Teaching Assignments/Resources

Good teaching doesn’t happen in a vacuum, and although there is a competitive element to teaching at the university level (in terms of t/t jobs), it doesn’t have to be that way. It’s important to network, to support each other, and to share what works. It’s also important, of course, to give credit where credit is due, so if you use my work, please give proper attribution. You’ll see that where I’ve built on the idea of others, I’ve given credit as well.

Feel free to use or adapt what you find here (again, please give credit).

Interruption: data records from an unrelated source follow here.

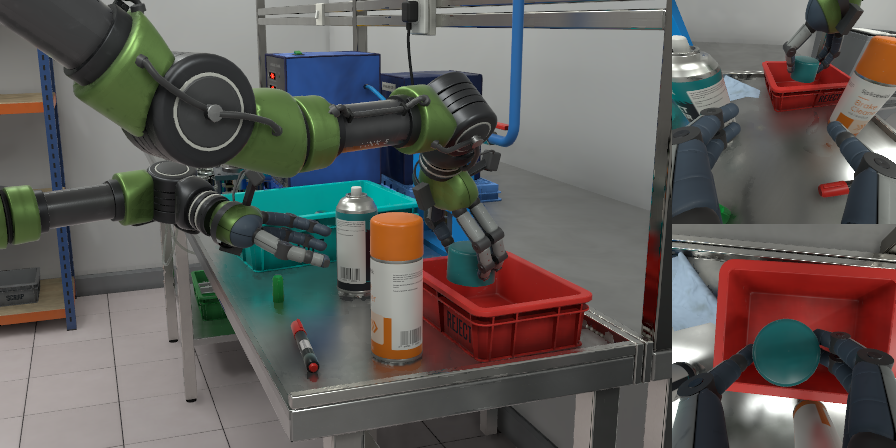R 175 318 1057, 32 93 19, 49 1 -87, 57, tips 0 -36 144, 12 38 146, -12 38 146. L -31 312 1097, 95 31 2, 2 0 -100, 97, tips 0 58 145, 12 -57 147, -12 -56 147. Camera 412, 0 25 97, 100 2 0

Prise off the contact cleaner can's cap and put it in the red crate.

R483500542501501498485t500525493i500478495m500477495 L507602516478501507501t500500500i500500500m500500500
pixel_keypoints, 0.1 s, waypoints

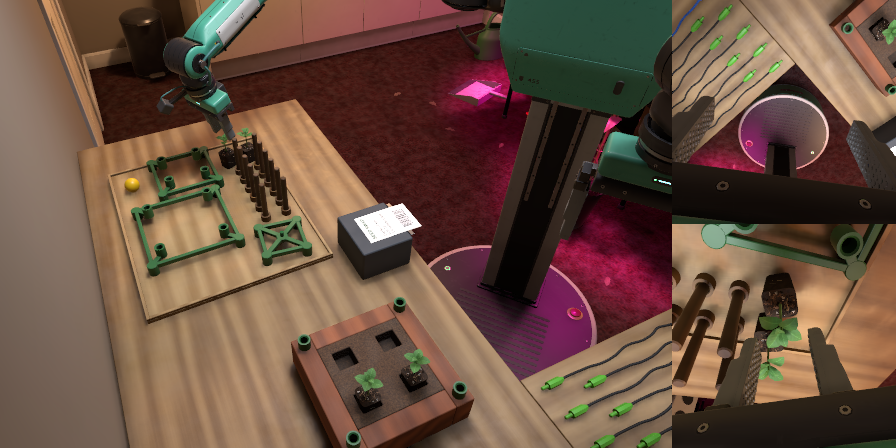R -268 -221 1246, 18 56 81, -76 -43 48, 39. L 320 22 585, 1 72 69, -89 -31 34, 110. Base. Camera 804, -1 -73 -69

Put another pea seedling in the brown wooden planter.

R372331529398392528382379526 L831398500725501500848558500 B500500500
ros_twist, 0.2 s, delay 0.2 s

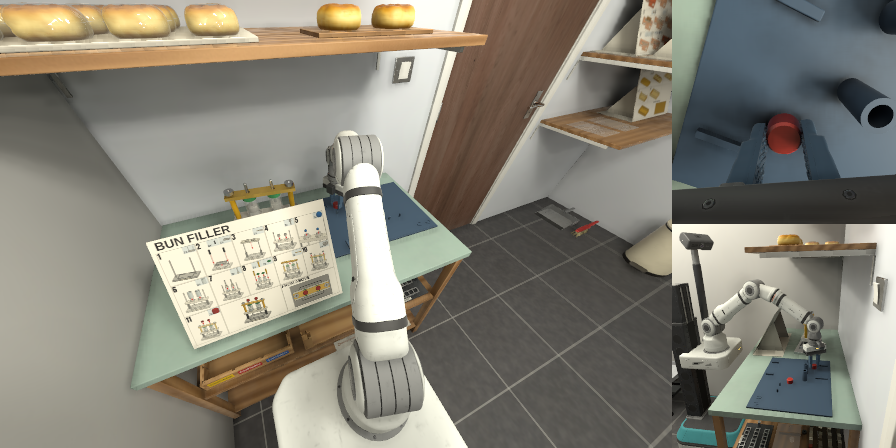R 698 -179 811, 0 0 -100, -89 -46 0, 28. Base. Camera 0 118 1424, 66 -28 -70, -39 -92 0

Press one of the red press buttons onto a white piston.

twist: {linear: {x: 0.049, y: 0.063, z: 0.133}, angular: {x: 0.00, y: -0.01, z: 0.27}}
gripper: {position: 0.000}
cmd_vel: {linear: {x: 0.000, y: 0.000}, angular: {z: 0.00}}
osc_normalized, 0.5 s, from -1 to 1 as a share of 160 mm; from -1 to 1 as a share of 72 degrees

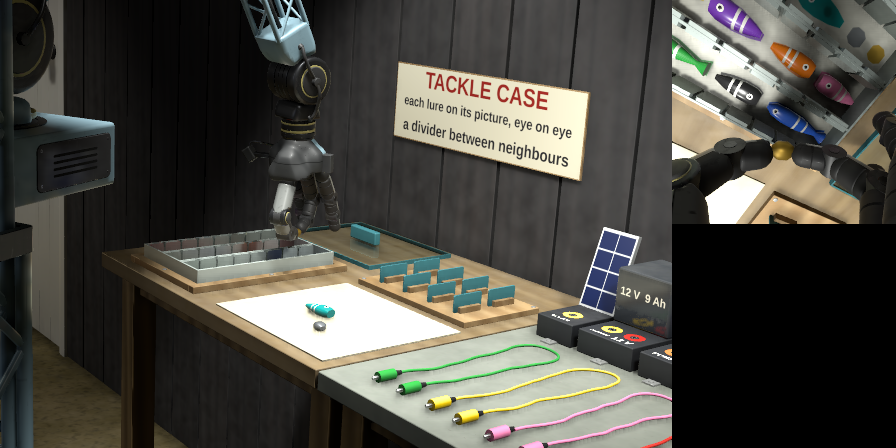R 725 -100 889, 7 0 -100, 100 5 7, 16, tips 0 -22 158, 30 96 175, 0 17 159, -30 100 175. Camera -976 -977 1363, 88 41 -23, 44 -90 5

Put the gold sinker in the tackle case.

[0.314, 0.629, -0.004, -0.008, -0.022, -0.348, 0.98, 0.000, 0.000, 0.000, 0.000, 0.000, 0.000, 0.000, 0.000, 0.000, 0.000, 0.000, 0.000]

Teaching sociological theory

Karl Marx

I like using the movie Chicken Run to help students understand Marx’s concepts associated with the division of labor. Students enjoy watching the movie, the worksheet gives them something to jot notes down on as they watch, and I refer back to the behavior of the characters during class discussion.

Chicken Run Questions

Max Weber

I warn students ahead of time to bring their books or photocopies of the appropriate textbook pages for the “Legitimate Domination” exerpt, and in class they get into groups and fill out this sheet. What they write then becomes the basis for class discussion. The students responded VERY well to this activity and asked for more like it. (Note that there is no “definition” line. You could add one, but to me, the definition of each type of legitimate domination is in the characteristics.)

Types of Legitimate Domination Worksheet


Teaching Gender

Gender Stratified Monopoly

This activity requires a significant time investment to do well, but works very well to help students experience what it’s like to live as a woman and to experience the wage gap across multiple social statuses. Below I’m liking to a page on this site that thoroughly describes the assignment and provides downloads so you can make your own cards (to pair with standard Monopoly game).

Gender Stratified Monopoly Information and Instructions

Gender Socialization through Toys

This assignment requires a significant time investment, and in my class, it’s done in stages, as follows:

  1. Students go to a local store that has a toy department, and diagram what they see there.
  2. Students write and submit a discussion post that describes what they saw and that includes labeled diagrams.
  3. In class, students divide into groups and conduct a SWOT analysis of the toy sections they observed. They then design a toy store that they feel would compete with the existing toy stores, using their observations and our understanding of gender socialization from the text. Groups draw their toy store layouts on a large sheet of newsprint that I provide, and a group member presents the newly designed store to the class.

Credit goes to members of the Facebook group Teaching with a Sociological Lens for the original activity of having students diagram and discuss the gendered nature of toy sections.

The activity is meant to introduce the student to the idea of doing field research, to help them critically analyze their findings, to help them apply and present their findings, to give them practice working as a team, and to help them practice both written and oral communication skills.